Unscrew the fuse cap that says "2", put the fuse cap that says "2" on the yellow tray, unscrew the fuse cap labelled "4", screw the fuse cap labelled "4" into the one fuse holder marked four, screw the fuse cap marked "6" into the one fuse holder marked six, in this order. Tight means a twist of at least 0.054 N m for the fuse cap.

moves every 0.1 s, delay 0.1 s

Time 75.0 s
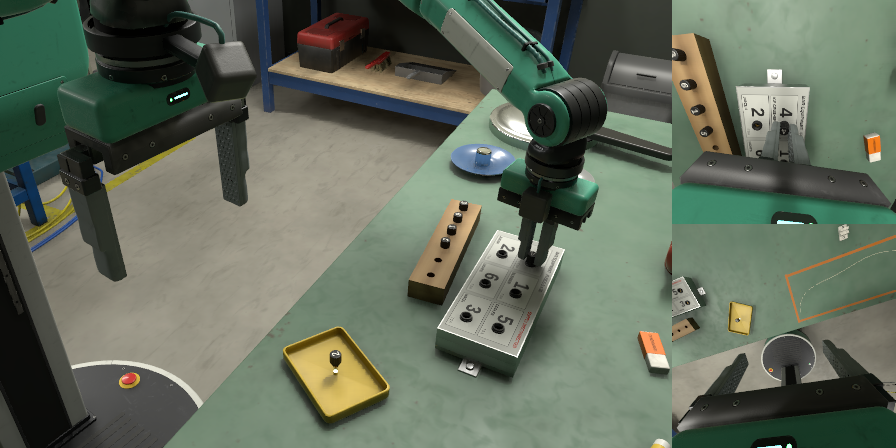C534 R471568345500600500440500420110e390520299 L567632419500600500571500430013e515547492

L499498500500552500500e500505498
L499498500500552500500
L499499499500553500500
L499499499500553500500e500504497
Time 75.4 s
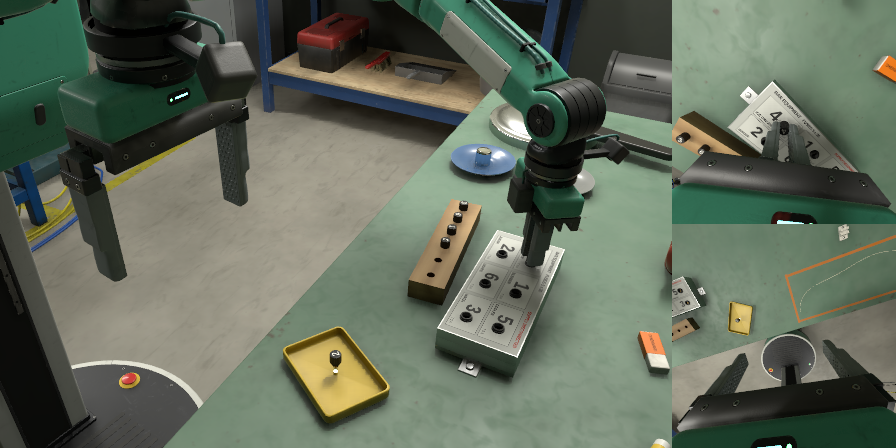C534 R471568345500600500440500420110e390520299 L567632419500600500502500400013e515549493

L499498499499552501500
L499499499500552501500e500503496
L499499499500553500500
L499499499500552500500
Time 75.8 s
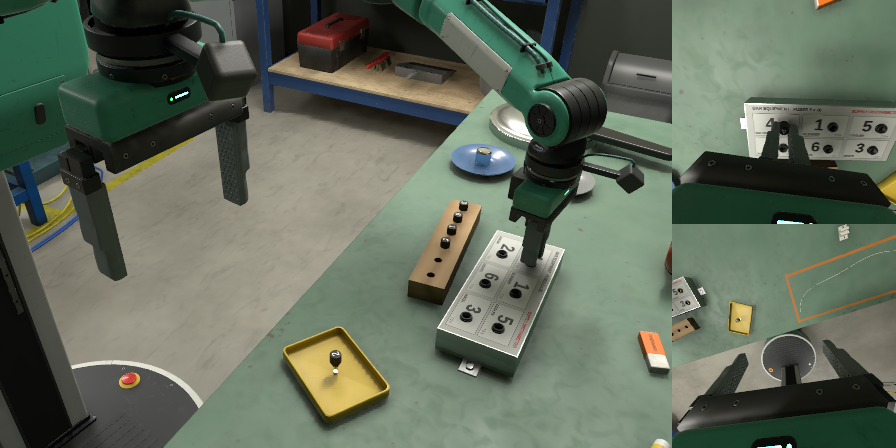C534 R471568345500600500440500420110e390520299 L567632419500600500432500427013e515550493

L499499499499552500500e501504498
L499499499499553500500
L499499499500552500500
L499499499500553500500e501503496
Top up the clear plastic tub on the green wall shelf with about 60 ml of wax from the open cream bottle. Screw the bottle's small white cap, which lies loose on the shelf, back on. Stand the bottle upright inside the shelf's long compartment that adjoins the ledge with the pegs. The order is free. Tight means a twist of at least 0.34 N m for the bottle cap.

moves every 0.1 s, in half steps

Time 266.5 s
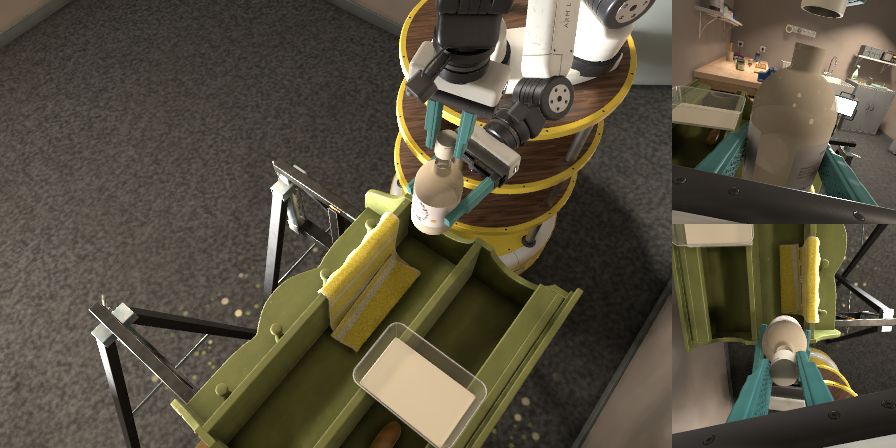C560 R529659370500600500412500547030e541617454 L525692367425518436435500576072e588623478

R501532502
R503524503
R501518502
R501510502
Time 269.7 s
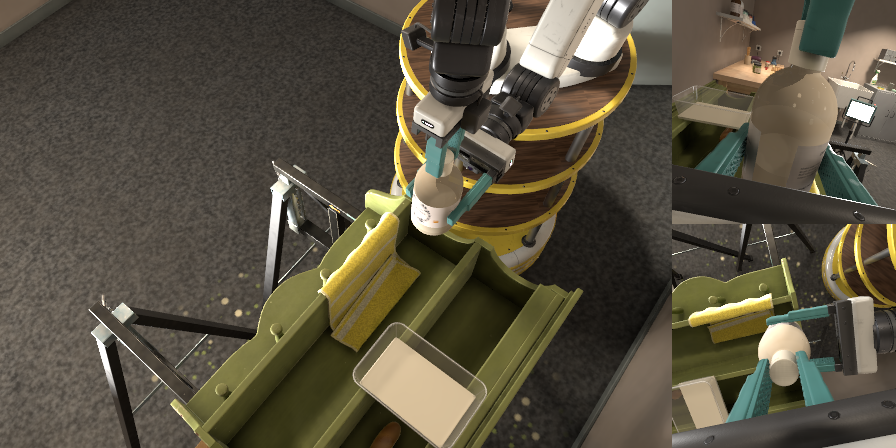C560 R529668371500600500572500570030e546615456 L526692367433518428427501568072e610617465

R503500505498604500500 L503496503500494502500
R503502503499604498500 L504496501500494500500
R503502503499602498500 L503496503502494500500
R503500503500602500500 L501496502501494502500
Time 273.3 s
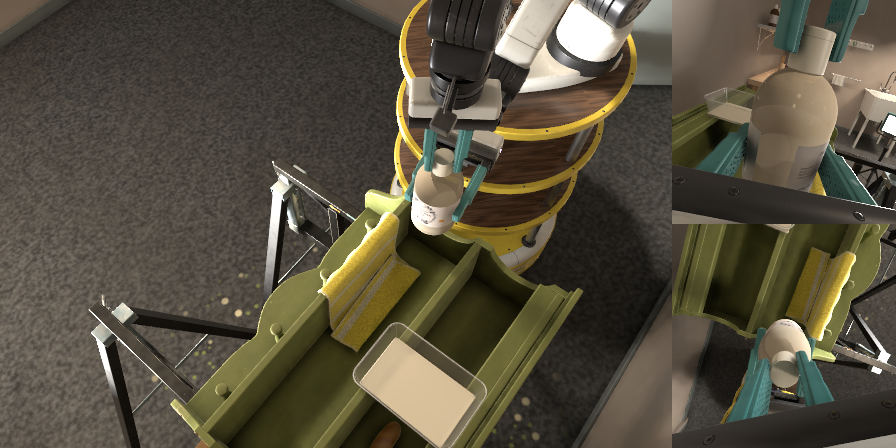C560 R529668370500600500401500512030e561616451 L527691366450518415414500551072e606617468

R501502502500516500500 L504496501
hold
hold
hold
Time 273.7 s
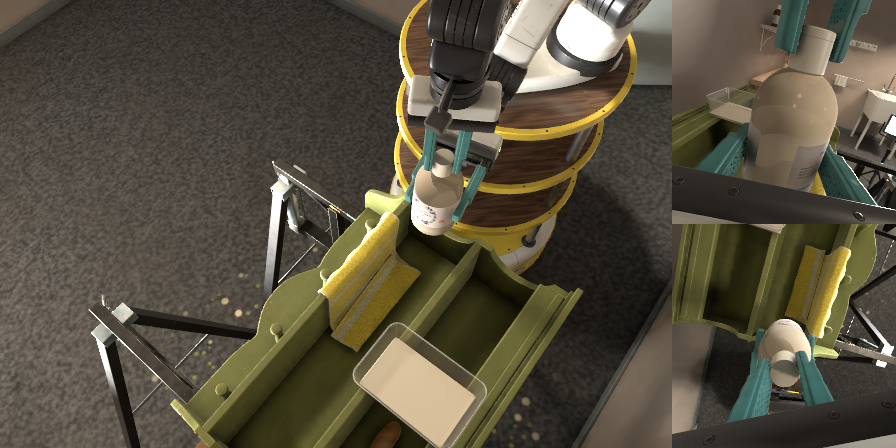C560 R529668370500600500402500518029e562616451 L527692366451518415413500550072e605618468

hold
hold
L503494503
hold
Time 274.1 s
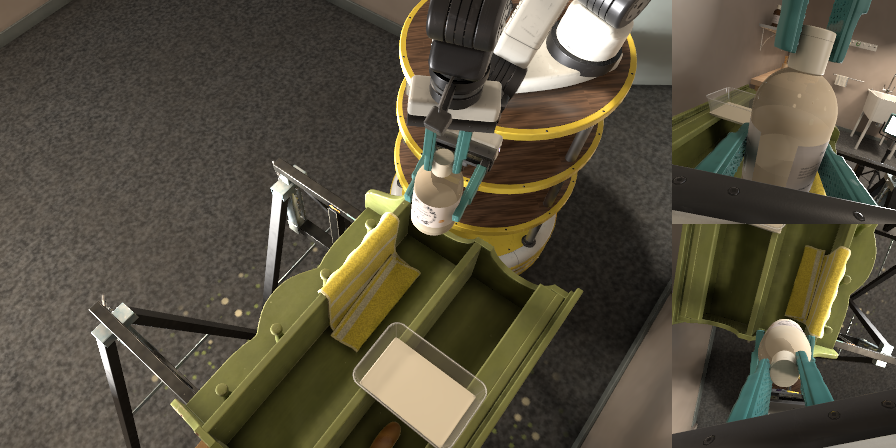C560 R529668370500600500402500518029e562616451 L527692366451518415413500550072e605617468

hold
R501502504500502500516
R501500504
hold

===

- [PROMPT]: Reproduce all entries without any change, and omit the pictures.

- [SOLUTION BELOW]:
Unscrew the fuse cap that says "2", put the fuse cap that says "2" on the yellow tray, unscrew the fuse cap labelled "4", screw the fuse cap labelled "4" into the one fuse holder marked four, screw the fuse cap marked "6" into the one fuse holder marked six, in this order. Tight means a twist of at least 0.054 N m for the fuse cap.

moves every 0.1 s, delay 0.1 s

Time 75.0 s
C534 R471568345500600500440500420110e390520299 L567632419500600500571500430013e515547492

L499498500500552500500e500505498
L499498500500552500500
L499499499500553500500
L499499499500553500500e500504497
Time 75.4 s
C534 R471568345500600500440500420110e390520299 L567632419500600500502500400013e515549493

L499498499499552501500
L499499499500552501500e500503496
L499499499500553500500
L499499499500552500500
Time 75.8 s
C534 R471568345500600500440500420110e390520299 L567632419500600500432500427013e515550493

L499499499499552500500e501504498
L499499499499553500500
L499499499500552500500
L499499499500553500500e501503496
Top up the clear plastic tub on the green wall shelf with about 60 ml of wax from the open cream bottle. Screw the bottle's small white cap, which lies loose on the shelf, back on. Stand the bottle upright inside the shelf's long compartment that adjoins the ledge with the pegs. The order is free. Tight means a twist of at least 0.34 N m for the bottle cap.

moves every 0.1 s, in half steps

Time 266.5 s
C560 R529659370500600500412500547030e541617454 L525692367425518436435500576072e588623478

R501532502
R503524503
R501518502
R501510502
Time 269.7 s
C560 R529668371500600500572500570030e546615456 L526692367433518428427501568072e610617465

R503500505498604500500 L503496503500494502500
R503502503499604498500 L504496501500494500500
R503502503499602498500 L503496503502494500500
R503500503500602500500 L501496502501494502500
Time 273.3 s
C560 R529668370500600500401500512030e561616451 L527691366450518415414500551072e606617468

R501502502500516500500 L504496501
hold
hold
hold
Time 273.7 s
C560 R529668370500600500402500518029e562616451 L527692366451518415413500550072e605618468

hold
hold
L503494503
hold
Time 274.1 s
C560 R529668370500600500402500518029e562616451 L527692366451518415413500550072e605617468

hold
R501502504500502500516
R501500504
hold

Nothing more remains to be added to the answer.